Was wir um uns herum sehen, ist eine Gesellschaft, die mitten im Futurus Interruptus steckt und der sowohl die Orgasmus-Erlösung der Tomorrowland-Zukunft als auch das noch saftigere Äquivalent ihres apokalyptischen Zwillings verweigert wird und die zunehmend frustriert auf eine Erfüllung wartet, die endlos versprochen wird, aber nie eintritt. Das ist die Zeitbombe, die im Herzen des Systems tickt. Chowdhury, Solnit und ihre vielen Kollegen in den heutigen Medien haben zu Recht Angst vor der zunehmend verbreiteten Weigerung, noch mehr auf den gleichen Mist zu vertrauen, den ihre Kollegen seit der Machtergreifung der Manageraristokratie vor nicht ganz einem Jahrhundert hervorgeschaufelt haben. Sobald die zentrale Erzählung zusammenbricht, ist das Ende der bestehenden Gesellschaftsordnung schließlich eine ausgemachte Sache.

Dieses Ziel muss nicht mit großem Blutvergießen verbunden sein.
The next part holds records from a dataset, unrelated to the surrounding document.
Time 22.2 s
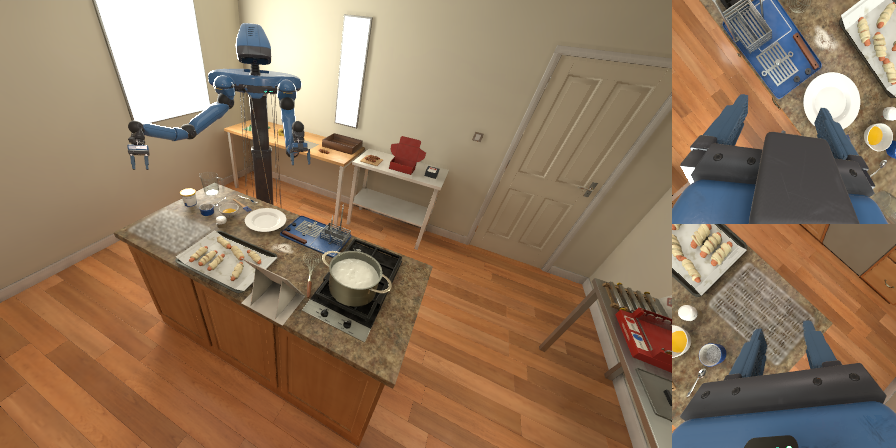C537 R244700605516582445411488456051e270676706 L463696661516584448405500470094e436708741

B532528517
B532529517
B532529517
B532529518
Unabhängigkeitskriege sind meist hart umkämpft, doch innere Revolutionen beinhalten oft nur symbolische Gewalt. Was stattdessen passiert – in Frankreich im Jahr 1789, in Russland im Jahr 1991 und in vielen anderen Fällen – ist, dass ein System, das durch eine Reihe kaskadierender Misserfolge ausgehöhlt wurde, in eine Krise mehr gerät, als es ertragen kann, und unter der Last implodiert seiner eigenen Absurditäten. Wir sind solchen Szenen in Nordamerika und Westeuropa derzeit viel näher, als den meisten Menschen bewusst ist. Jedes Bauchlachen, das durch das Gelaber hervorgerufen wird, von dem Chowdhury und Solnit erwarten, dass wir es glauben, bringt uns noch näher.